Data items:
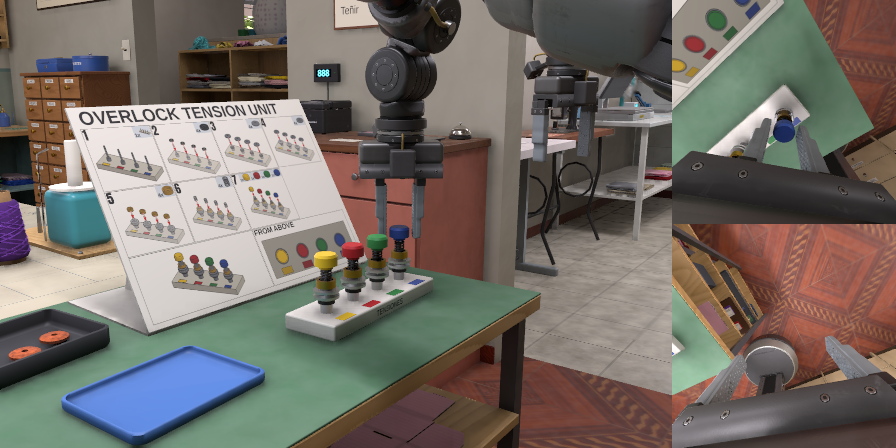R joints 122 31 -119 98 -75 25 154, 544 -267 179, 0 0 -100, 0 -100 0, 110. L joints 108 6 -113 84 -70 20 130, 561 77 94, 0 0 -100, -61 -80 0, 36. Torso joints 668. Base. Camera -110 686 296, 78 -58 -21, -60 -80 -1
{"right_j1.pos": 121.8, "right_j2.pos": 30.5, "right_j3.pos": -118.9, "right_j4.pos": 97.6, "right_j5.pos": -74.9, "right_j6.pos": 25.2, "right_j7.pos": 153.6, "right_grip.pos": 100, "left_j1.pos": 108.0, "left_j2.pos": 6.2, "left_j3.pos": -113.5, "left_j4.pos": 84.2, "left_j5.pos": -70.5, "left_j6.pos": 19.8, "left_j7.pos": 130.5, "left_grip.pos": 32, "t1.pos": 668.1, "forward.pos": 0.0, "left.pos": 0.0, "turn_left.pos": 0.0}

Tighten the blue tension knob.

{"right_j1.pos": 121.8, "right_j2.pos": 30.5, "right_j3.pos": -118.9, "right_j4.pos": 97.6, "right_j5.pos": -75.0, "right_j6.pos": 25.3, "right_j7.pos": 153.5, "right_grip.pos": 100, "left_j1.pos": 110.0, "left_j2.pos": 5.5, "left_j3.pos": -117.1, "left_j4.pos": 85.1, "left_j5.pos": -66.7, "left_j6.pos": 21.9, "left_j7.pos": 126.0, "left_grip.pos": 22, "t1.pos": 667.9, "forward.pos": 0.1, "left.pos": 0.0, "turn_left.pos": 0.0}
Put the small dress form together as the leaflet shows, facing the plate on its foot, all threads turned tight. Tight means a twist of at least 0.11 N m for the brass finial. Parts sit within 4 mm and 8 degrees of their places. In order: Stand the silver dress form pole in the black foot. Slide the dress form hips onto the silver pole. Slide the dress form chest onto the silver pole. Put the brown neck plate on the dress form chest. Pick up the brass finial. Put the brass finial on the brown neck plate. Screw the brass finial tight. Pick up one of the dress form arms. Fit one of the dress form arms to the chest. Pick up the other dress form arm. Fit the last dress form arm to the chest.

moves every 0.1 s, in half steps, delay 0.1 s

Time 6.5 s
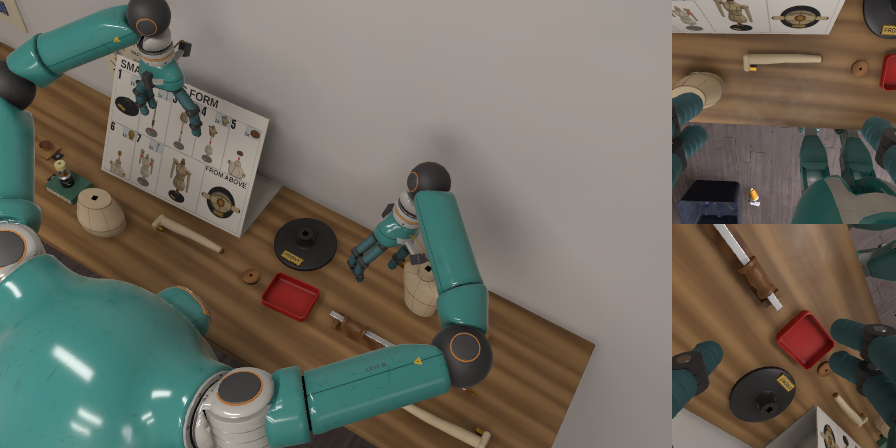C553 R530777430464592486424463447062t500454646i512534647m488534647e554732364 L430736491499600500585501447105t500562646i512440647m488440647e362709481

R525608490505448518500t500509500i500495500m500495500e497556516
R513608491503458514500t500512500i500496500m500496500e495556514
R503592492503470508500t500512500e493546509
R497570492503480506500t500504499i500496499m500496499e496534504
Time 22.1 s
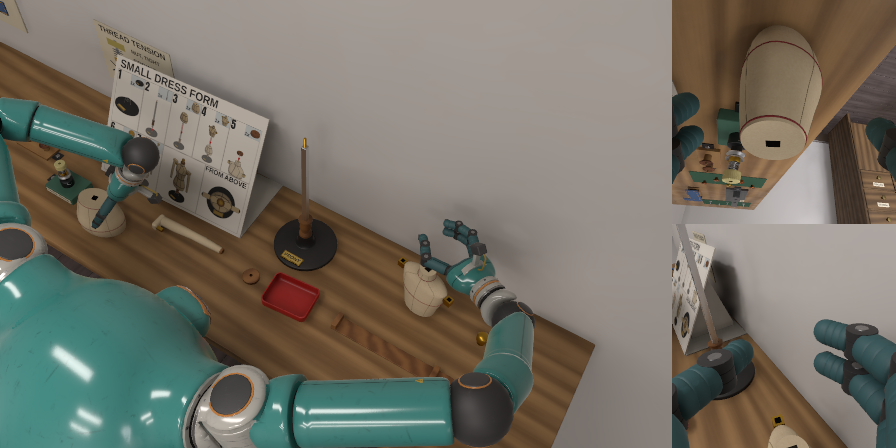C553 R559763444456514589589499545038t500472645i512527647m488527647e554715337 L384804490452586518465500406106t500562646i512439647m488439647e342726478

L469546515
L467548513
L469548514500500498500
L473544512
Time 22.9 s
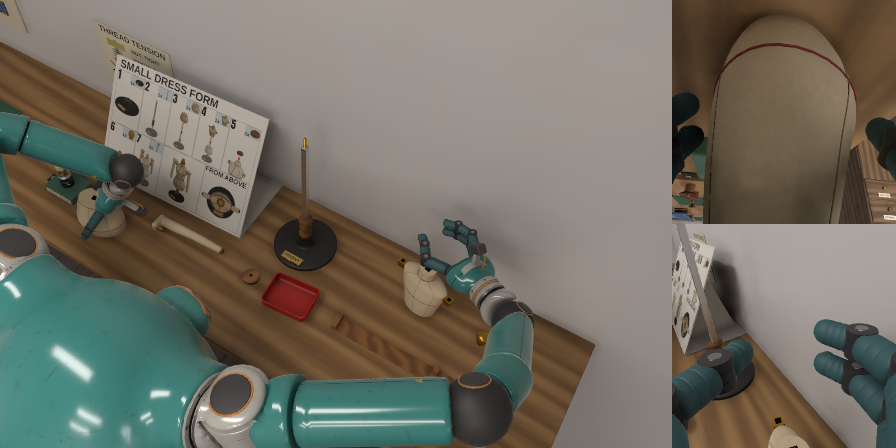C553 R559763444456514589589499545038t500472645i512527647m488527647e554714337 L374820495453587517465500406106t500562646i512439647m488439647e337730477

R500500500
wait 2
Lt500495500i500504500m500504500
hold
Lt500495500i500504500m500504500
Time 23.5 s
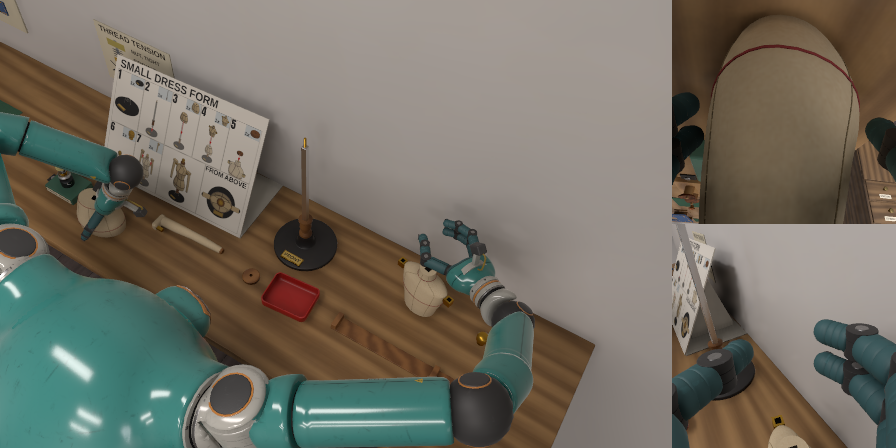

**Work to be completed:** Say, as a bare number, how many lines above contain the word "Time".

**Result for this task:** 4